Don't leave former interpreters stranded in Afghanistan

Good for regularly shirtless Prime Minister Justin Trudeau as he has a blast photo bombing weddings and surfing with pals.


But not everybody is as free.

Ask Abdul Wasi Sherzai.

If Trudeau is going to give the shirt off his back to anybody, it should be for guys like Abdul who are in need of it.

“There is no security for us in Afghanistan,” Sherzai told me via e-mail from the terror-torn country we as a nation once cared about.

Sherzai cared enough to help our troops as an interpreter.

He doesn’t regret it even if he recently received a letter from Canadian immigration officials saying his application was turned down — largely because of an inability to provide proper paper work.

That kind of red tape works in Canada. Not so much in Afghanistan where homes, schools and government buildings are often burned or bombed to the ground.

People like Sherzai, and his wife and kids, are at risk every moment from the Taliban and ISIS.
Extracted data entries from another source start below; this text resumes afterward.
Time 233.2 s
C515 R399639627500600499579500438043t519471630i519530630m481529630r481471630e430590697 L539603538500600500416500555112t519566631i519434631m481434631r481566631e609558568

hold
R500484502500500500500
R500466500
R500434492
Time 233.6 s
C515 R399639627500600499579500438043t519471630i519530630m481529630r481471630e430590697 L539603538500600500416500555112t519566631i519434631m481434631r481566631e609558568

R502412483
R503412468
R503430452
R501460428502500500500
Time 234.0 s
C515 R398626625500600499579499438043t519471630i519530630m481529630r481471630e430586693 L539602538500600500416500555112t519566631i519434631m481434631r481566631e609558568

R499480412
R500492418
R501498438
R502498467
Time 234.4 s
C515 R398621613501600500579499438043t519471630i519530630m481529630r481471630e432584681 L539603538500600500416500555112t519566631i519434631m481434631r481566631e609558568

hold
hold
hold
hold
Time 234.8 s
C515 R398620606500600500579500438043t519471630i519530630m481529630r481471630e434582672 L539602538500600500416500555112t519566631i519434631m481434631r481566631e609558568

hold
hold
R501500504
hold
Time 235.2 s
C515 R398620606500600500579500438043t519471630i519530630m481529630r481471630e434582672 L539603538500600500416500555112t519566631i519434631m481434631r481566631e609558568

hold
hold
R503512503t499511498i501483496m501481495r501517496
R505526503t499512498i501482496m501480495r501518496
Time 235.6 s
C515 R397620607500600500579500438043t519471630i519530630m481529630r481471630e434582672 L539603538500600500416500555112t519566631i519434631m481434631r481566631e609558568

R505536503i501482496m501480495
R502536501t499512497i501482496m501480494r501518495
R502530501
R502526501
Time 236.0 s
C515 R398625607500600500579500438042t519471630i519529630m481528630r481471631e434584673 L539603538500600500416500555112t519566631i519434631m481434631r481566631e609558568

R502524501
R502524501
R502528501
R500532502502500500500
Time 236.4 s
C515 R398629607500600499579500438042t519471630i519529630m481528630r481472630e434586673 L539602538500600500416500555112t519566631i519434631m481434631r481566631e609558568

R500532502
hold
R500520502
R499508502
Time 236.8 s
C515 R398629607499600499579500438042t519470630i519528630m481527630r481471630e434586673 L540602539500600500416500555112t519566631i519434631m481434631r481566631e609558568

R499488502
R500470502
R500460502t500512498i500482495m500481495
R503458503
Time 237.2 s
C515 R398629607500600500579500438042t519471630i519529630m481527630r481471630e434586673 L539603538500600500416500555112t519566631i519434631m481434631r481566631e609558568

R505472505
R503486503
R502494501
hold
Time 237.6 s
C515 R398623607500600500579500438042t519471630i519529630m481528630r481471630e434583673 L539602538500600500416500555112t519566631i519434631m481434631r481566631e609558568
“Our life is full of risks in Afghanistan,” he said. “Even my children can’t go to school. They are afraid from Taliban every night. It is a dangerous country for us. Insurgents gave us warning threat letter ... ‘because you worked with unbelievers we are going to kill all members of your family.’”

Of course, they are not kidding. Just last week, 80 people were killed and 231 were hurt in a bombing.

“My children and my wife tell me ‘Please leave this country now,’” he said.

If only it were that easy.

But to be fair to Canadian Citizenship and Immigration, they have been overworked bringing in refugees and have done a good job. Also full marks to Minister John McCallum and Trudeau for seeing through the James Akam case.

Also an interpreter, he was in a refugee camp in Germany and his wife and son were in Afghanistan. They are now in Calgary and thriving.

Another stranded former interpreter to the Canadian troops, Alam Khan, tells me there are up to 100 others who did not receive the benefits of a special program that came to an end not long after we left the country.

I have been told Canada is working on a solution to make sure all connected to the military will have a chance to apply. Reports from Afghanistan show the embassy staff doing what they can. But then comes the same problem Akam ran into.

The rigorous standards make it difficult and because these people are not considered refugees, they don’t get the benefit of the doubt when they fail to produce documents.

What they do have is their military service records and pictures as proof. It puts them in a special category. I’ve written both the minister and prime minister to express this.

By the end of this year, I would like to see all of those remaining who qualify (most will) on Canadian soil with Akam, who vouches for Sherzai.

They earned it.

We can’t leave our interpreters abandoned and left to die. Not acceptable.

I like Trudeau and his act but when he’s doing the selfies or getting the vanity chest shots, there are real things going on, too.

Some of us fought unsuccessfully to prevent Canadian hostages Robert Hall and John Ridsdel from being murdered by terrorists in the Philippines and were not happy with the government’s response.

It did not work out well and while most did not care that they were beheaded. I am hoping for the interpreters who valiantly served our troops, that we get a different response and prevent more death.

So take off your shirt anywhere you like Justin.

But remember there are people out there counting on you who are not having as much fun.